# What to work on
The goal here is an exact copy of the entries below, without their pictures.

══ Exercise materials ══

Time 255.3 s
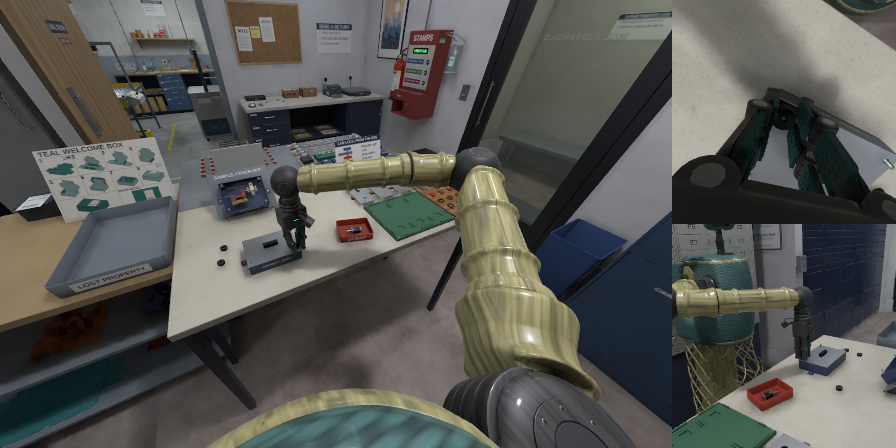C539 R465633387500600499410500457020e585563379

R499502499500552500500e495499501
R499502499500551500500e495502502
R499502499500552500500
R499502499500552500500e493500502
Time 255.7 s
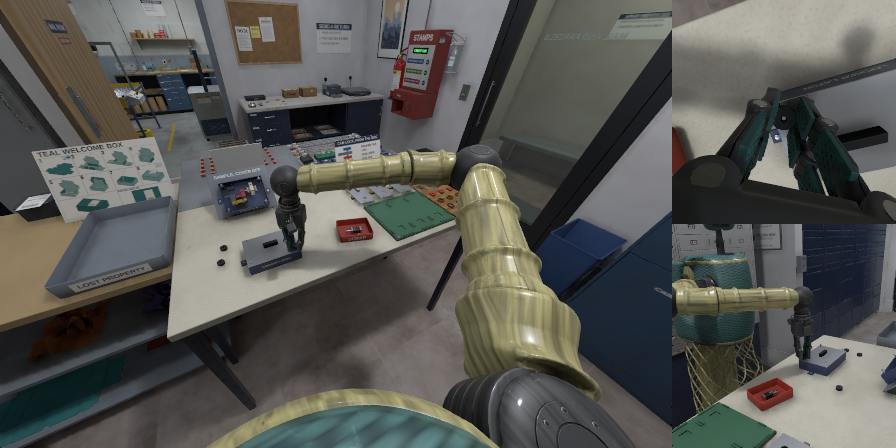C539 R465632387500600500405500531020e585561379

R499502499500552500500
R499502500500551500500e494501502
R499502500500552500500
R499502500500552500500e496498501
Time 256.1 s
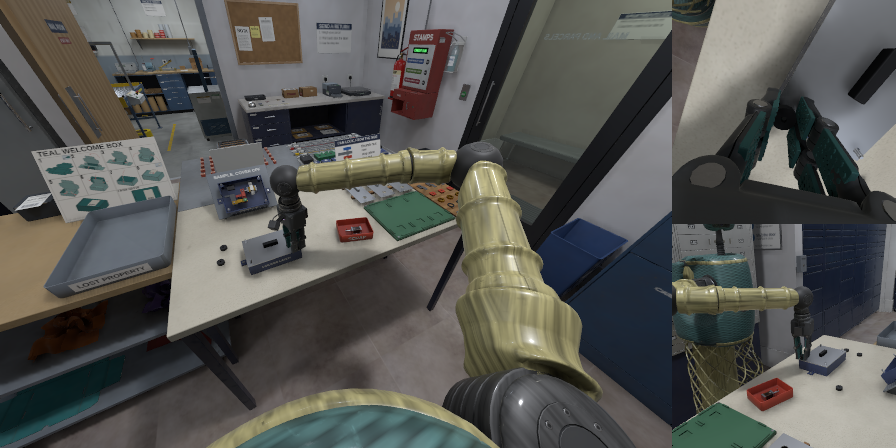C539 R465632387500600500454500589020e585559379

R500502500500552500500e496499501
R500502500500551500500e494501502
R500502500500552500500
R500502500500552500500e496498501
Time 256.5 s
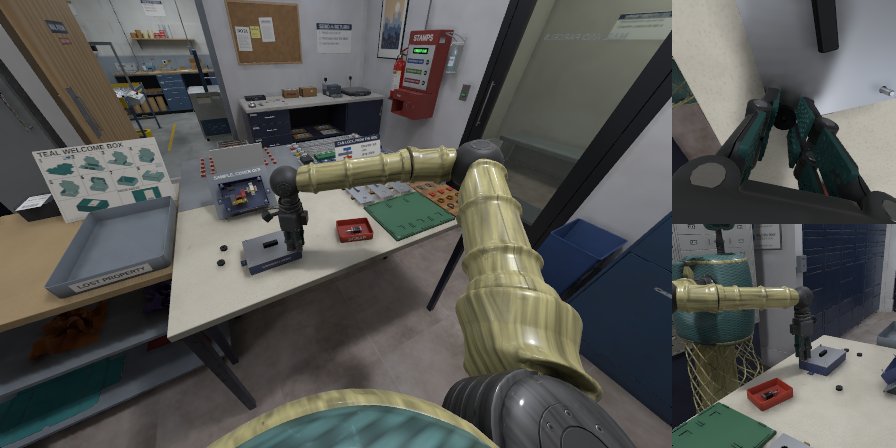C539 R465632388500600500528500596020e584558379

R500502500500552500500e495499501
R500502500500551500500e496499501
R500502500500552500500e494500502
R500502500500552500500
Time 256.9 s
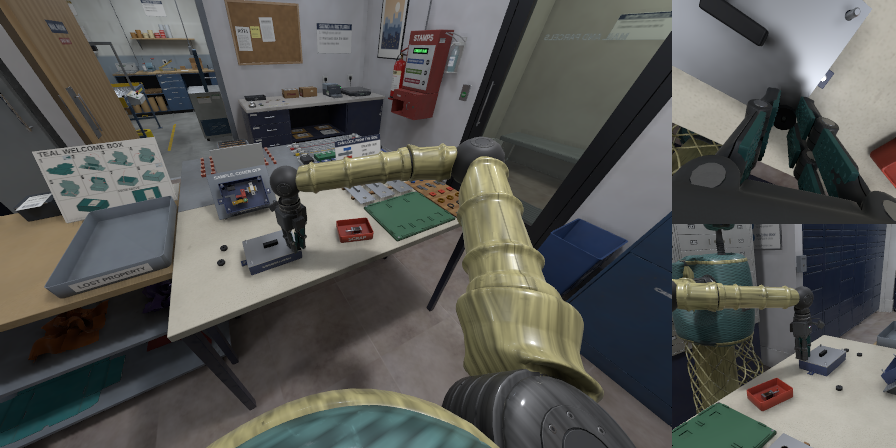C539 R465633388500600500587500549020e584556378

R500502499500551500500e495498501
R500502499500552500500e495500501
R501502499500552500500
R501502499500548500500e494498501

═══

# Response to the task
Time 255.3 s
C539 R465633387500600499410500457020e585563379

R499502499500552500500e495499501
R499502499500551500500e495502502
R499502499500552500500
R499502499500552500500e493500502
Time 255.7 s
C539 R465632387500600500405500531020e585561379

R499502499500552500500
R499502500500551500500e494501502
R499502500500552500500
R499502500500552500500e496498501
Time 256.1 s
C539 R465632387500600500454500589020e585559379

R500502500500552500500e496499501
R500502500500551500500e494501502
R500502500500552500500
R500502500500552500500e496498501
Time 256.5 s
C539 R465632388500600500528500596020e584558379

R500502500500552500500e495499501
R500502500500551500500e496499501
R500502500500552500500e494500502
R500502500500552500500
Time 256.9 s
C539 R465633388500600500587500549020e584556378

R500502499500551500500e495498501
R500502499500552500500e495500501
R501502499500552500500
R501502499500548500500e494498501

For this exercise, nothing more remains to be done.